Respo enables users to request an ambulance during a medical emergency by simply opening the app and pushing a button. Even people without smartphones are able to access the app’s functions through a recently added panic button feature.

Once a user activates the emergency button, the team from Respo calls them to establish the nature of their emergency and if necessary, an ambulance is dispatched. If the person does not answer their phone, Respo immediately informs its partner, ER24.

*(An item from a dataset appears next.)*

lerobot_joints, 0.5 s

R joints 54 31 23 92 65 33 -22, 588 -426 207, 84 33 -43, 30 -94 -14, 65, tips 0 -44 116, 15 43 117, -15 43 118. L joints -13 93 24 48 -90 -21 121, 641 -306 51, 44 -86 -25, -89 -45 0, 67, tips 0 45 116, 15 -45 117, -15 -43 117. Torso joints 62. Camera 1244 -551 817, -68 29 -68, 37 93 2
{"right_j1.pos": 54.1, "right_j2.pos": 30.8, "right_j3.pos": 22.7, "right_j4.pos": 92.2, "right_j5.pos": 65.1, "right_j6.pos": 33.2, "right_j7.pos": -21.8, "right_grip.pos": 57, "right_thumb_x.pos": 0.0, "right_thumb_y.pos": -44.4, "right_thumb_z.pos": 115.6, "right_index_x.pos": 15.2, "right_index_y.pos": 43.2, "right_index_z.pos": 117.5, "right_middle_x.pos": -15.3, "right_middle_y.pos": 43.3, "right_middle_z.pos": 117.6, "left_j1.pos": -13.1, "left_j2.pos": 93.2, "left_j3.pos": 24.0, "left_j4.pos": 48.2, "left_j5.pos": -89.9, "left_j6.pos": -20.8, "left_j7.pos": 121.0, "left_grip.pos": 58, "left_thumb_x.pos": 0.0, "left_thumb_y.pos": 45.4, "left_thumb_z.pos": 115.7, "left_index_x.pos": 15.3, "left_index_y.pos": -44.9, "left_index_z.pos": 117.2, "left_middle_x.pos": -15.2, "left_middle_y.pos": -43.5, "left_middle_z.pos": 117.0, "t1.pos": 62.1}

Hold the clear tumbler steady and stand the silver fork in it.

GPS tracking is used to locate users in emergencies and emergency service providers are given essential information about the patient, such as existing medical conditions and their medical aid, should they belong to one. This information is provided by users when they install the app. They also list their emergency contacts, who are alerted in cases of emergency.

Nzuza developed the app using a R487,000 grant from the Technology Innovation Agency, which is a government entity that helps develop innovative projects in the natural resources, energy, information communication and technology and advanced manufacturing fields.

Projects are funded from conception stage right to when the product is commercialised.

Once his app was developed, Nzuza successfully pitched for R1m in funding from the Small Enterprise Finance Agency (Sefa). “The funding from Sefa gave us the capacity to market the app. We used the money to form a partnership with ER24.”

Nzuza currently employs four permanent staff members and 20 temporary agents who respond to emergency alerts.